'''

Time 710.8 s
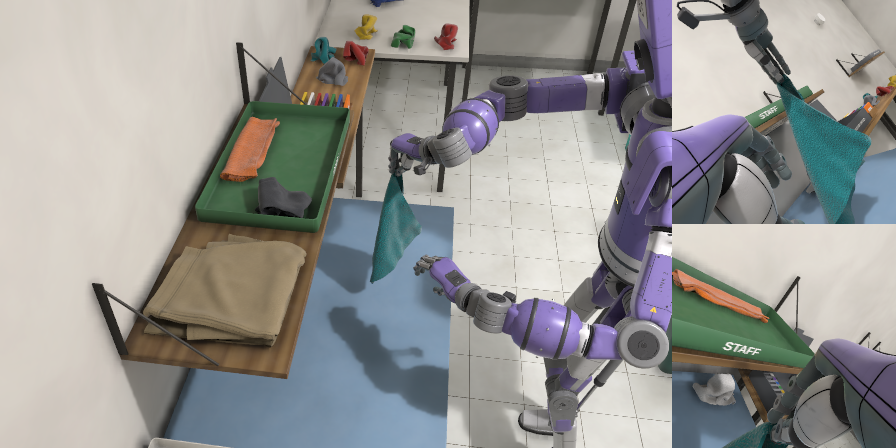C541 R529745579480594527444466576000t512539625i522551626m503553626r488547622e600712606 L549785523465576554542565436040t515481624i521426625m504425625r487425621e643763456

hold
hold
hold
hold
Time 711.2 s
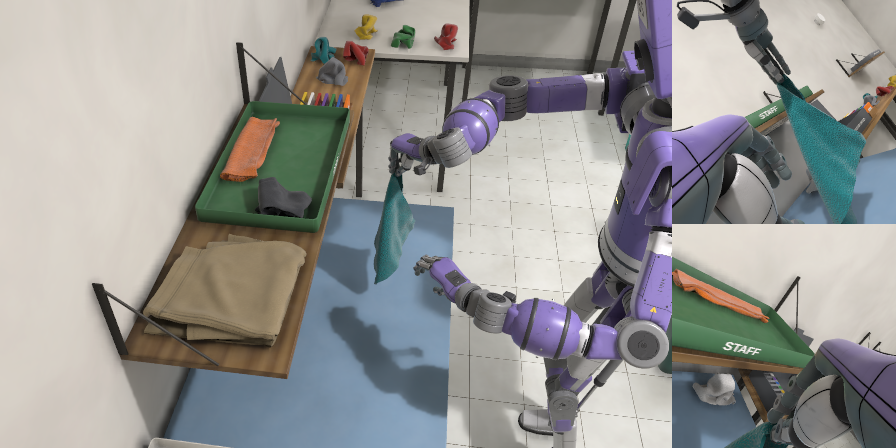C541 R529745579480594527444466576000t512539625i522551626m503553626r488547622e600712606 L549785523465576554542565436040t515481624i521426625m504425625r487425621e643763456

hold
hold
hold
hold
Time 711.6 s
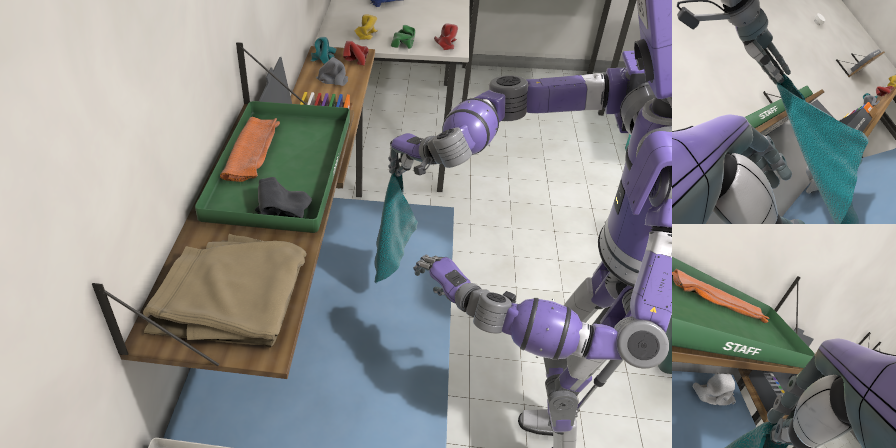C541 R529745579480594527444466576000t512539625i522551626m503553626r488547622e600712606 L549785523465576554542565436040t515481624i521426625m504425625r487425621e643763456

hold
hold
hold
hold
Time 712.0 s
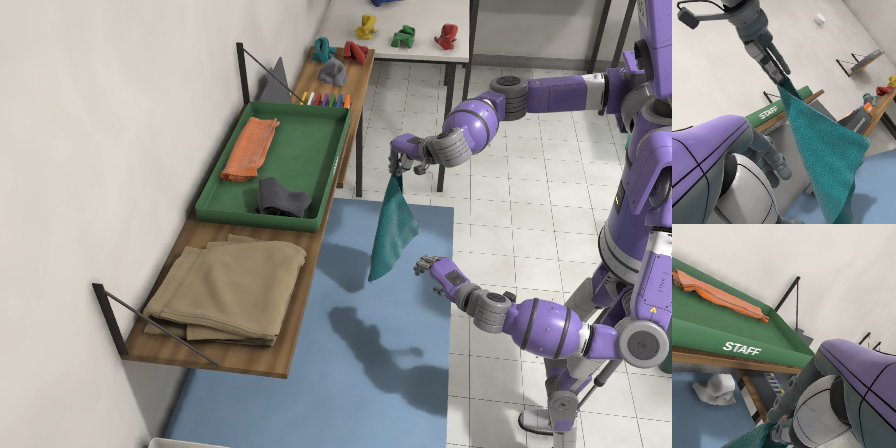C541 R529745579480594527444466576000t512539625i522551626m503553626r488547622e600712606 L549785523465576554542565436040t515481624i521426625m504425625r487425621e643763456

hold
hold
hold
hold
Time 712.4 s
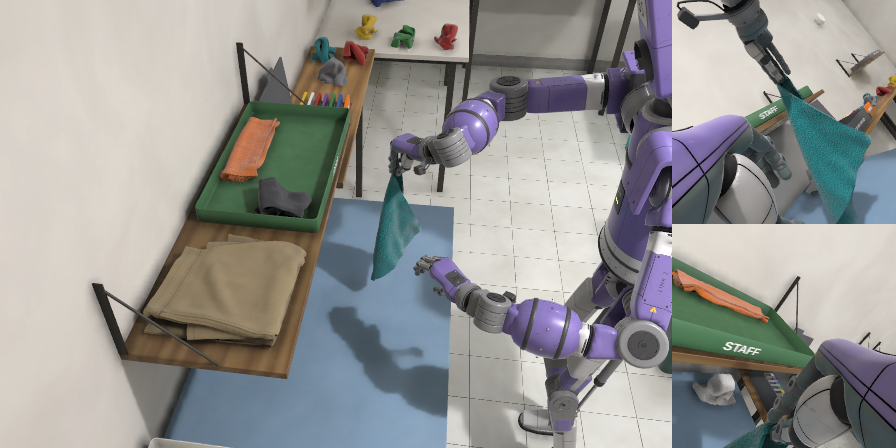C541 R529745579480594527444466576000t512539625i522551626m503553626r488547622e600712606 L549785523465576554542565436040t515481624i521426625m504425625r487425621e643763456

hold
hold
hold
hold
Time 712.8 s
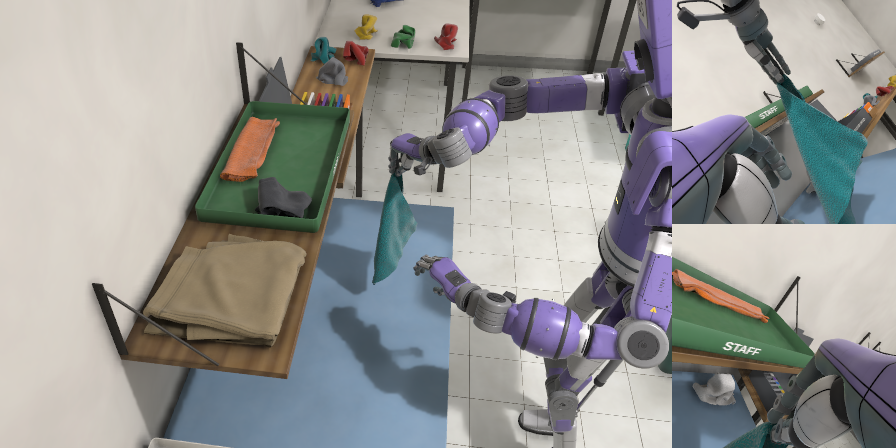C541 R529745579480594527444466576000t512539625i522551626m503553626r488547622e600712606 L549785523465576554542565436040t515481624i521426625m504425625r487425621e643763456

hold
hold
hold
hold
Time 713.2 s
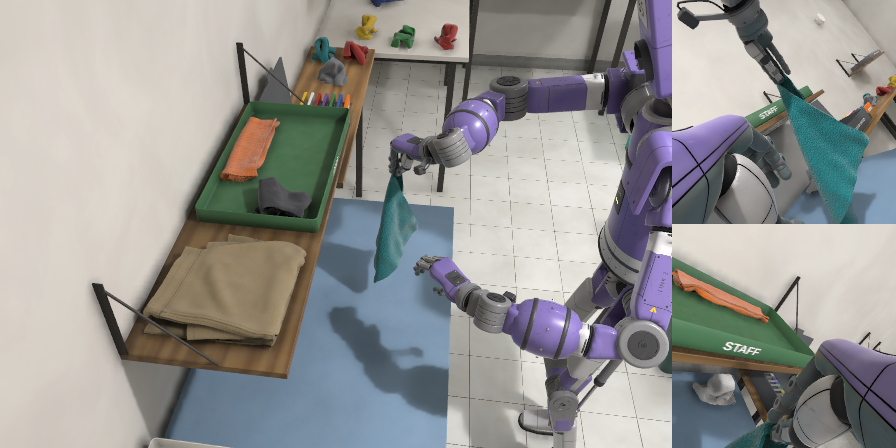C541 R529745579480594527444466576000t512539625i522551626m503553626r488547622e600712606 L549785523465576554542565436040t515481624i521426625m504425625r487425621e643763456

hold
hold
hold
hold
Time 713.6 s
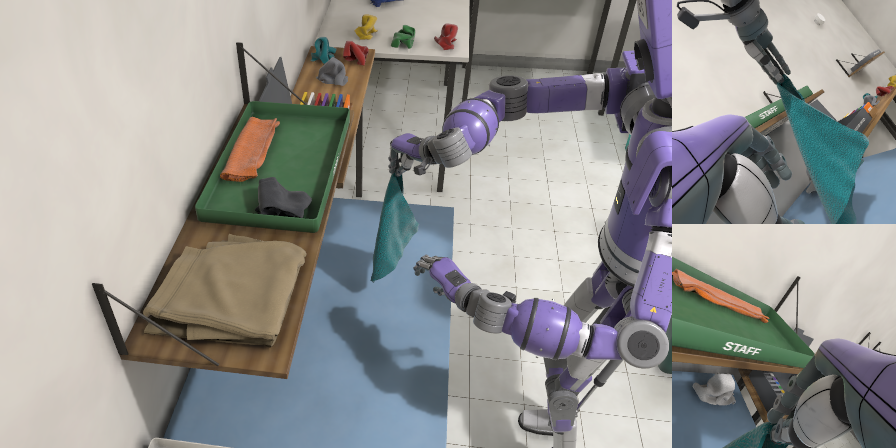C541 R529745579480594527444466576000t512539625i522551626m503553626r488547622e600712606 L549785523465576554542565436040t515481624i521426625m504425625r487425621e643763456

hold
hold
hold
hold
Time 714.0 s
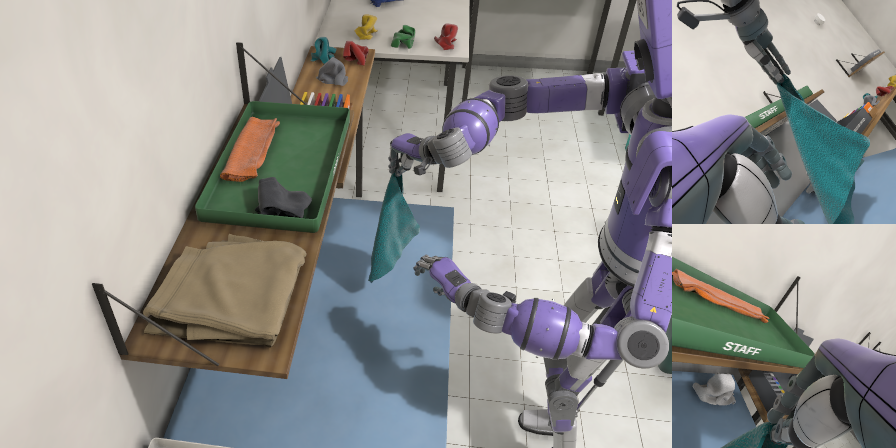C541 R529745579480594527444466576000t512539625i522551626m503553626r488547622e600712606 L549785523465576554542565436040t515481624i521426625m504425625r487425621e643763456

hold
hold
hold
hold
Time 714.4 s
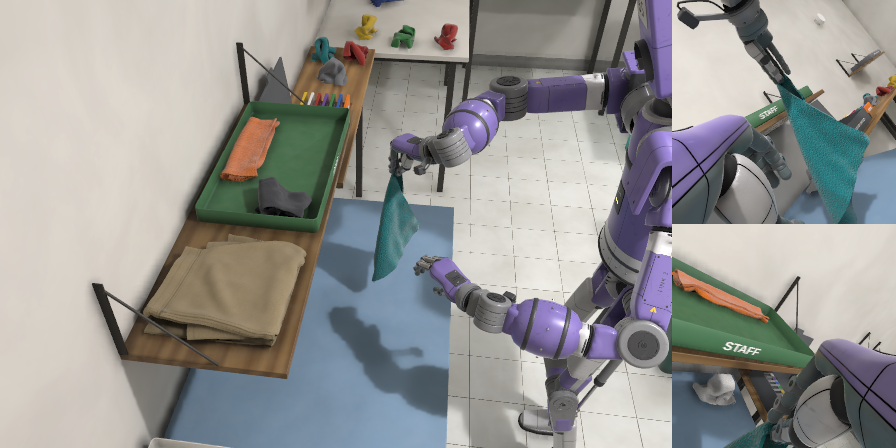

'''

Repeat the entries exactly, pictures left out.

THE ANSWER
Time 710.8 s
C541 R529745579480594527444466576000t512539625i522551626m503553626r488547622e600712606 L549785523465576554542565436040t515481624i521426625m504425625r487425621e643763456

hold
hold
hold
hold
Time 711.2 s
C541 R529745579480594527444466576000t512539625i522551626m503553626r488547622e600712606 L549785523465576554542565436040t515481624i521426625m504425625r487425621e643763456

hold
hold
hold
hold
Time 711.6 s
C541 R529745579480594527444466576000t512539625i522551626m503553626r488547622e600712606 L549785523465576554542565436040t515481624i521426625m504425625r487425621e643763456

hold
hold
hold
hold
Time 712.0 s
C541 R529745579480594527444466576000t512539625i522551626m503553626r488547622e600712606 L549785523465576554542565436040t515481624i521426625m504425625r487425621e643763456

hold
hold
hold
hold
Time 712.4 s
C541 R529745579480594527444466576000t512539625i522551626m503553626r488547622e600712606 L549785523465576554542565436040t515481624i521426625m504425625r487425621e643763456

hold
hold
hold
hold
Time 712.8 s
C541 R529745579480594527444466576000t512539625i522551626m503553626r488547622e600712606 L549785523465576554542565436040t515481624i521426625m504425625r487425621e643763456

hold
hold
hold
hold
Time 713.2 s
C541 R529745579480594527444466576000t512539625i522551626m503553626r488547622e600712606 L549785523465576554542565436040t515481624i521426625m504425625r487425621e643763456

hold
hold
hold
hold
Time 713.6 s
C541 R529745579480594527444466576000t512539625i522551626m503553626r488547622e600712606 L549785523465576554542565436040t515481624i521426625m504425625r487425621e643763456

hold
hold
hold
hold
Time 714.0 s
C541 R529745579480594527444466576000t512539625i522551626m503553626r488547622e600712606 L549785523465576554542565436040t515481624i521426625m504425625r487425621e643763456

hold
hold
hold
hold
Time 714.4 s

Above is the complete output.